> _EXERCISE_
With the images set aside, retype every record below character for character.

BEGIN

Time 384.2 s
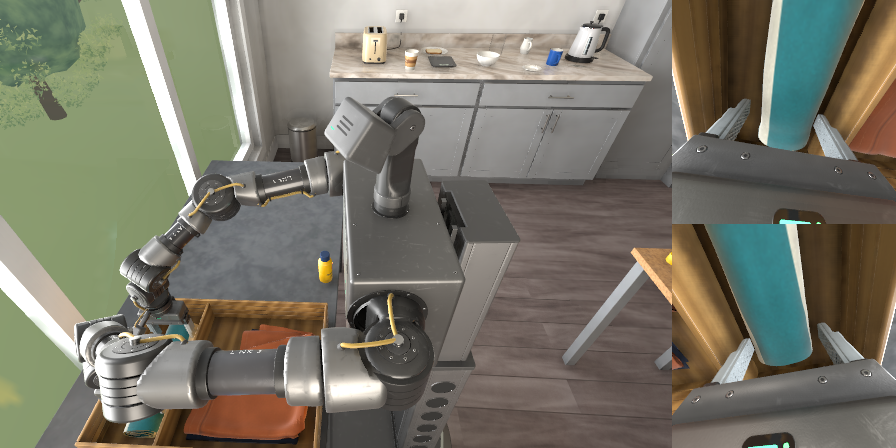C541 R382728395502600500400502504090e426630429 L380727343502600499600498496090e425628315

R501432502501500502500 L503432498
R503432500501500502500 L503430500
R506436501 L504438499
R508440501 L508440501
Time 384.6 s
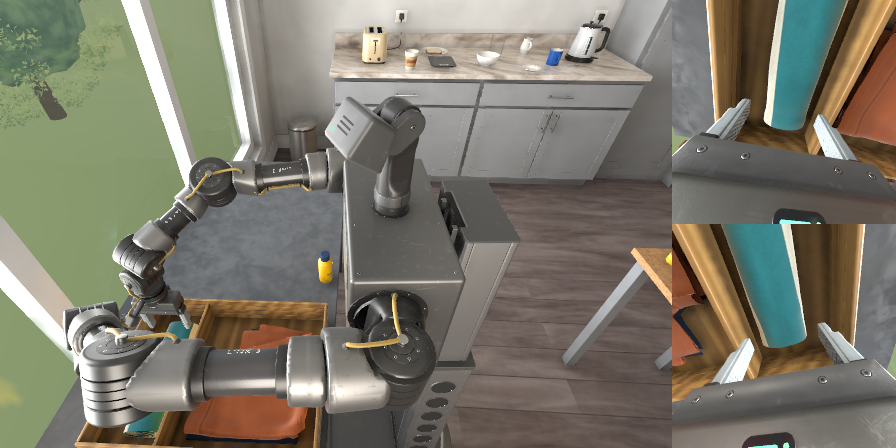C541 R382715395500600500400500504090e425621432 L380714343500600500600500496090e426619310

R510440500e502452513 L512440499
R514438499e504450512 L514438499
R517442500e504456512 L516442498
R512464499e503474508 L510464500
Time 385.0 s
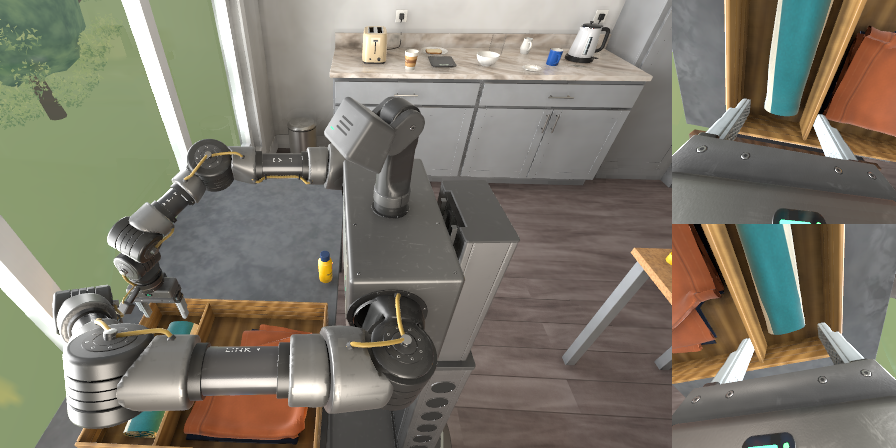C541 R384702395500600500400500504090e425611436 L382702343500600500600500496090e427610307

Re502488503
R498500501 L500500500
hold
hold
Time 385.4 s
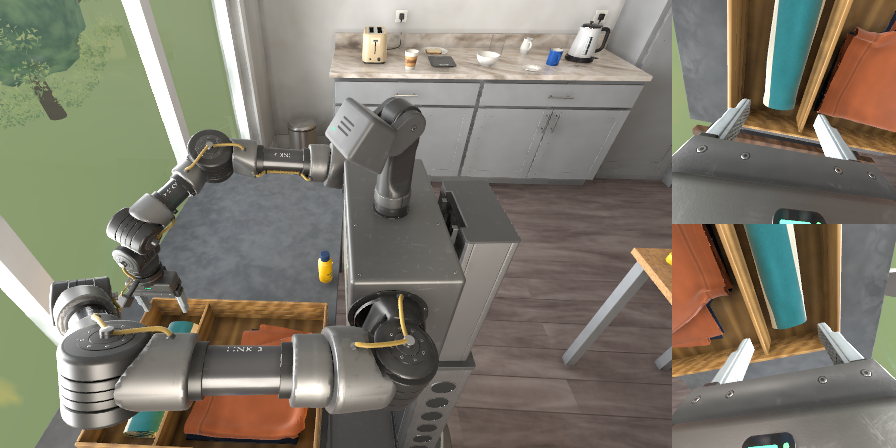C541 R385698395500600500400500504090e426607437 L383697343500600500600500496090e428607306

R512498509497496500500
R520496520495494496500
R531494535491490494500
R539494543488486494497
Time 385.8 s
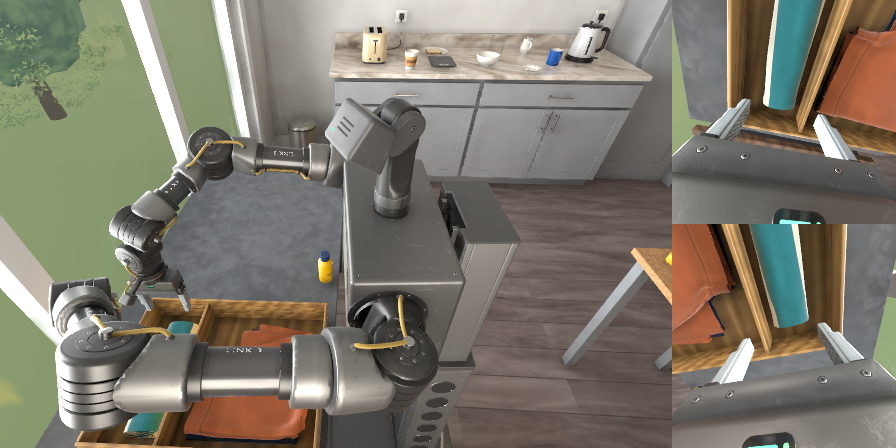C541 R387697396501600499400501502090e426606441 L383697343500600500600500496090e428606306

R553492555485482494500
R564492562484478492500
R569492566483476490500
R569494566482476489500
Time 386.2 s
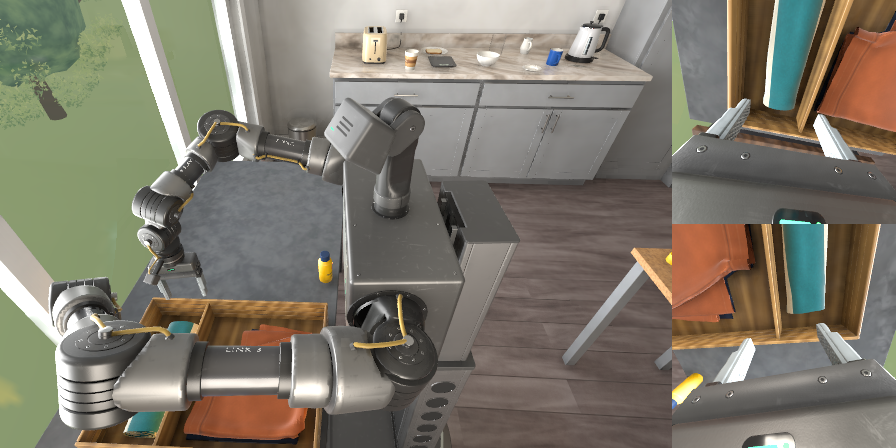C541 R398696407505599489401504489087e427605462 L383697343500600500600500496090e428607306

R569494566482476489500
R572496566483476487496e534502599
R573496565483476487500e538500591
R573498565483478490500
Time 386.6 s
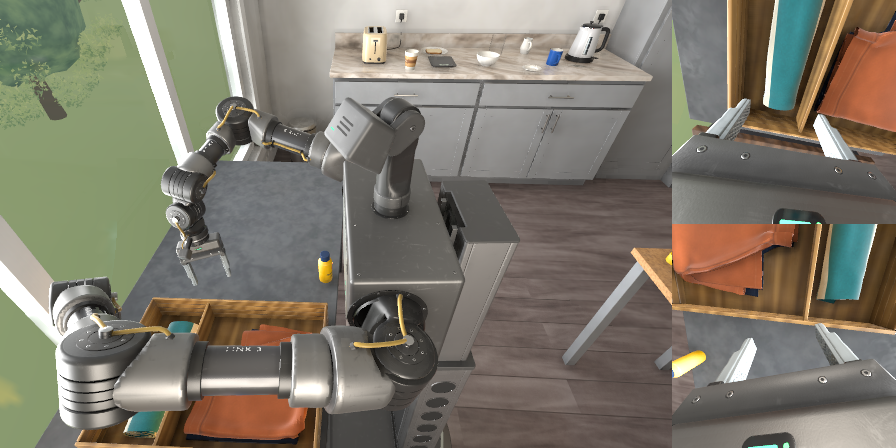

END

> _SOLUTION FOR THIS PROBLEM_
Time 384.2 s
C541 R382728395502600500400502504090e426630429 L380727343502600499600498496090e425628315

R501432502501500502500 L503432498
R503432500501500502500 L503430500
R506436501 L504438499
R508440501 L508440501
Time 384.6 s
C541 R382715395500600500400500504090e425621432 L380714343500600500600500496090e426619310

R510440500e502452513 L512440499
R514438499e504450512 L514438499
R517442500e504456512 L516442498
R512464499e503474508 L510464500
Time 385.0 s
C541 R384702395500600500400500504090e425611436 L382702343500600500600500496090e427610307

Re502488503
R498500501 L500500500
hold
hold
Time 385.4 s
C541 R385698395500600500400500504090e426607437 L383697343500600500600500496090e428607306

R512498509497496500500
R520496520495494496500
R531494535491490494500
R539494543488486494497
Time 385.8 s
C541 R387697396501600499400501502090e426606441 L383697343500600500600500496090e428606306

R553492555485482494500
R564492562484478492500
R569492566483476490500
R569494566482476489500
Time 386.2 s
C541 R398696407505599489401504489087e427605462 L383697343500600500600500496090e428607306

R569494566482476489500
R572496566483476487496e534502599
R573496565483476487500e538500591
R573498565483478490500
Time 386.6 s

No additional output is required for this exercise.